В сборнике «День поэзии 1969» В. Кожинов, с неодобрением констатируя развитие ироничных и самокритичных стихов, расценивал это как «некое веяние времени, которое нуждается в объяснении, пусть оно пока еще мало заметно». Ныне в прозе это сказалось гораздо более решительно. Напомню хотя бы такие романы последнего времени, как «Альтист Данилов» В. Орлова, «Победитель» Р. Киреева, повести Валерия Алексеева из его сборника «Назидательная проза» и т. д.

Впрочем, речь идет не столько даже о заметном увеличении количества иронических произведений – хотя и оно довольно значительно, – сколько о более интенсивной иронической окраске «обычного» реалистического повествования, – вспомним прозу В. Липатова, М. Слуцкиса, В. Конецкого, Н. Думбадзе, Ч. Амирэджиби и др.

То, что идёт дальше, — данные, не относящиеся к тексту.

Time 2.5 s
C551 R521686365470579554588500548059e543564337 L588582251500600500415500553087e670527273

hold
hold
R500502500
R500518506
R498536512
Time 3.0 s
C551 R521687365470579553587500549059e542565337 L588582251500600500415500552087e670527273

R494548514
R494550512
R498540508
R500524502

Проявляется это в самых разных формах-то автор иронизирует над своим героем, то герой иронизирует над окружающим, то повествователь иронично относится к раскрываемому, то само происходящее заставляет улыбнуться умудренного читателя.

Повествование как бы утратило веру в непреложную достоверность, подлинность воссоздаваемой картины, не в силах скрыть некий зазор, щель между действительностью и ее изображением. Никто, пожалуй, не скажет категорично: искусство это игра. Но все уже знают, что искусство еще не сама жизнь и нельзя механически накладывать ни картину на подлинник, ни подлинник на картину. В этот зазор, в эту щель и проникает ирония.

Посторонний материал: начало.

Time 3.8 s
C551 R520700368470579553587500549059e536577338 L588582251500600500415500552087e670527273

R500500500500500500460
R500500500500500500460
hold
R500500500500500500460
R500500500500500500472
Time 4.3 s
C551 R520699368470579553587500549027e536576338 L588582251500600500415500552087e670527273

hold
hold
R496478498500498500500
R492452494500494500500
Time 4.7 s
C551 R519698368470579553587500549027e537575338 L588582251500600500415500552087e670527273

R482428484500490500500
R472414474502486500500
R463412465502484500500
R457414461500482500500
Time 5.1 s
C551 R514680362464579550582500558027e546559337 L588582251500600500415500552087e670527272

Да и как не видеть, что ироничность стала нередким свойством миропонимания современного человека, которому ныне хорошо известно многое из того, что еще недавно считалось таинственным, непознаваемым, что опиралось на веру, иллюзию, культ! Современный человек может (или полагает, что может) все объяснить и, стало быть, готов посмеяться над своей прежней наивностью. Но, будучи способен все объяснить, он не обладает силой все изменить. Чем больше познает он законы преобразования, тем решительнее открываются ему законы сопротивления. Утрачиваемая им вера в свою способность изменить решительно все, придает его улыбке горечь. Человечество и впрямь прощается со своим прошлым смеясь, но это не беззаботный смех превосходства, а умудренная улыбка над былыми иллюзиями.

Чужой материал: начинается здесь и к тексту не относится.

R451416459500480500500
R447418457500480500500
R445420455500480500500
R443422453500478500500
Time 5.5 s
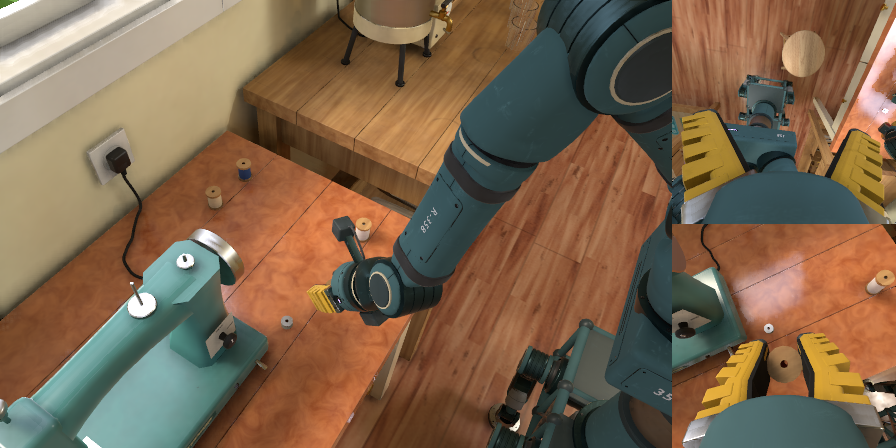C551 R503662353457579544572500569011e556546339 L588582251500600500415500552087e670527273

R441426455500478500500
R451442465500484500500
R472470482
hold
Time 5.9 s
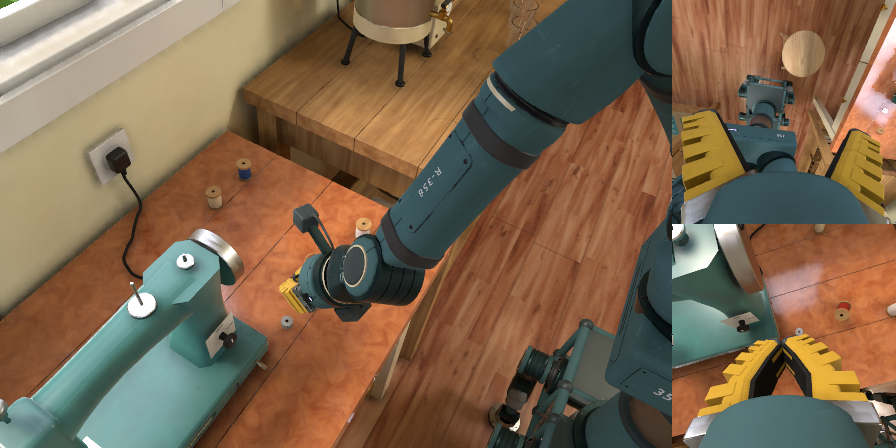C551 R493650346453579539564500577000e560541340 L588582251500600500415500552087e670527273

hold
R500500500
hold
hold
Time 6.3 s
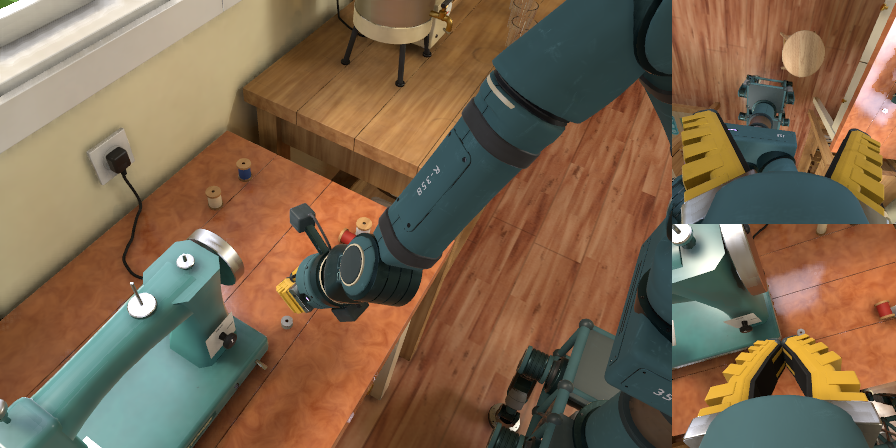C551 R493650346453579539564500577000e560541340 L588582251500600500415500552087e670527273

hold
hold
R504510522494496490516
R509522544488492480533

Вот почему, проникая в художественную ткань, это мироощущение так часто придает «позитивной», пластичной детали иронический оттенок.

Обратимся к почти наугад взятому примеру – из повести А. Каштанова «Ночной сторож». Женщина, находящаяся в командировке, звонит своей матери, которая взяла сегодня ее дочку из садика. Не искупать ли Маринку, – спрашивает мать. «Автомат отключился, Маша не стала разменивать монеты, чтобы ответить на вопрос». Не всерьез, не информативно, а с легкой улыбкой сообщается эта подробность: ради ответа на такой пустяковый вопрос, право же, незачем снова затевать разговор. В этой улыбке сквозит и то чувство облегчения, которое хоть на один вечер испытывает мать-одиночка, выбравшаяся из дома, и та едва слышимая ирония, которая назначена передать нам: пустяк есть пустяк, не придавайте ему большого значения, хотя из этих пустяков состоит жизнь и о них нельзя умолчать.

И такова вся словесная ткань повести. «Двухэтажное здание конторы и будка дежурного у ворот были неизбежного желтого цвета». Кому принадлежит эта оценка: героине, подошедшей к автобазе, или автору? В том-то и дело, что не важно кому: это современное, равно присущее писателю и инженеру неприятие стандартного, наш иронический вздох над рутиной «неизбежного» цвета. Автор мог обойтись простым сообщением: подошла к окрашенной в желтый цвет проходной. Но сегодня такая информация скучна, она уплотняется за счет авторской оценки, авторской иронии.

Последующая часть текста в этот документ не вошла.